Hiddleston is a terrific find, giving his villain both complexity and, dare say it, Shakespearean pathos. Echoes of Othello, Macbeth, and King Lear shade Branagh’s tale of envious and warring children. While hardly a character study, Loki is a fascinating antagonist, one whose actions make sense and are, at times, even justified. It’s this attention to character that distinguishes Thor from Marvel’s Iron Man and Hulk.

And as nonsensical as the whole endeavor is, the cast brings its A-game, keeping emotions human and in character. Hemsworth, an Australian soap-opera actor making his big-screen debut, throws around his imposing physicality and infectiously sunny charisma to good effect. As the immortal hero, he’s both blustery and charming, winning our affection even as he makes an impetuous ass of himself. Tragically, his romance with Portman (who’s otherwise good) never takes flight. It’s the one relationship in the movie that really stumbles.

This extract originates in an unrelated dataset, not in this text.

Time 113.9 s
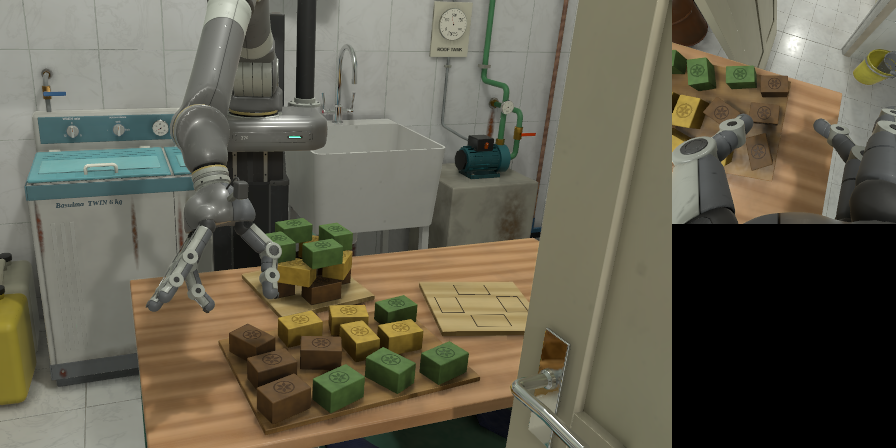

Had a little less time been spent with Agent XXX and his we’re-linking-this-movie-to-The Avengers team, Thor might have provided a love affair worth caring about.

Surprisingly, Branagh effectively balances Thor’s dramatic developments against the pomp and gusto of the genre, injecting just enough casual insight, lighthearted humor, and involving drama to overcome the movie’s gaudy sense of production and design (you don’t believe for a moment that anyone actually lives inside Asgard’s shimmering architecture). And while he doesn’t always have a steady hand on his action sequences, Branagh executes them with style and panache—especially an early assault by the Asgardians on the frost giants’ home world.

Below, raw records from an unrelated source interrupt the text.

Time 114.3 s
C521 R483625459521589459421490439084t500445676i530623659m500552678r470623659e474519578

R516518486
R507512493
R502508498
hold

Thor is the first shot in an endless summer of warring superheroes and supervillains. Whether it will hold its own against the likes of Captain America, Green Lantern, Harry Potter, Captain Jack Sparrow, or the X-Men remains to be seen. But given its modest entertainment goals (if that word can be used with a big-budget comic-book movie), the season is off to a promising start.